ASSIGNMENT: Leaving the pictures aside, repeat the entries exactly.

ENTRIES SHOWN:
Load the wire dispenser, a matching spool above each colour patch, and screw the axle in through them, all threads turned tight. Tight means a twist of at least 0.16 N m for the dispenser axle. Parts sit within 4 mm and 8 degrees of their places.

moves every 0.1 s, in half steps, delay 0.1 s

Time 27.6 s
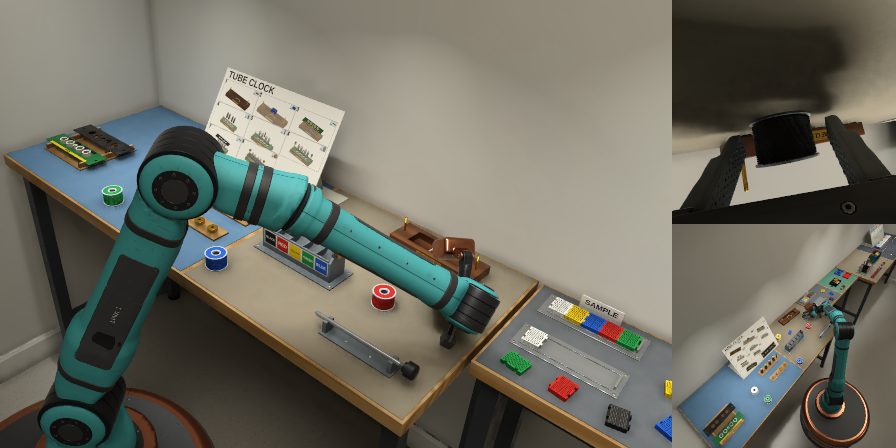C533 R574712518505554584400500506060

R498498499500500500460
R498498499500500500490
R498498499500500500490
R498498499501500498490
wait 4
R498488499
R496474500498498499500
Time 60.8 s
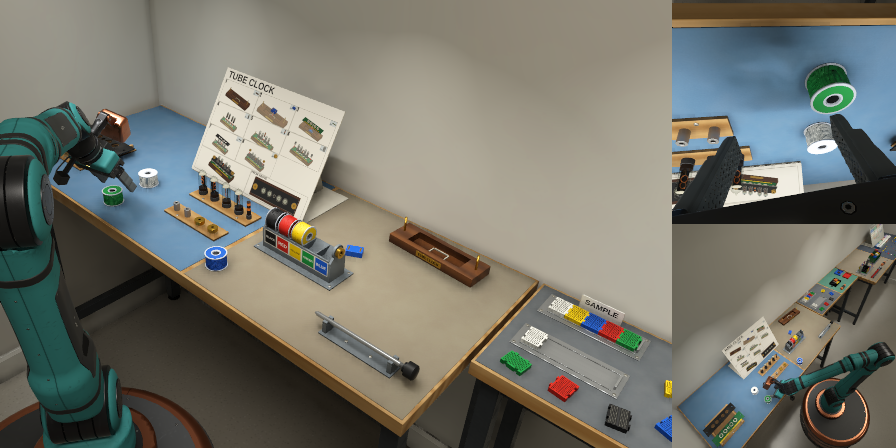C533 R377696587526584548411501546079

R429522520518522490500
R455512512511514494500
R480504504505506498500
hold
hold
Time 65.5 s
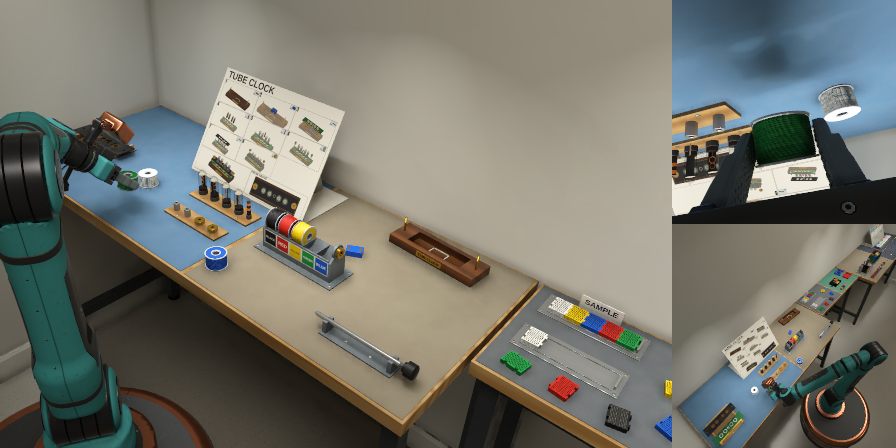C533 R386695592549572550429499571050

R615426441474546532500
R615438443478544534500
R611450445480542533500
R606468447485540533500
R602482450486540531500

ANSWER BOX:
Load the wire dispenser, a matching spool above each colour patch, and screw the axle in through them, all threads turned tight. Tight means a twist of at least 0.16 N m for the dispenser axle. Parts sit within 4 mm and 8 degrees of their places.

moves every 0.1 s, in half steps, delay 0.1 s

Time 27.6 s
C533 R574712518505554584400500506060

R498498499500500500460
R498498499500500500490
R498498499500500500490
R498498499501500498490
wait 4
R498488499
R496474500498498499500
Time 60.8 s
C533 R377696587526584548411501546079

R429522520518522490500
R455512512511514494500
R480504504505506498500
hold
hold
Time 65.5 s
C533 R386695592549572550429499571050

R615426441474546532500
R615438443478544534500
R611450445480542533500
R606468447485540533500
R602482450486540531500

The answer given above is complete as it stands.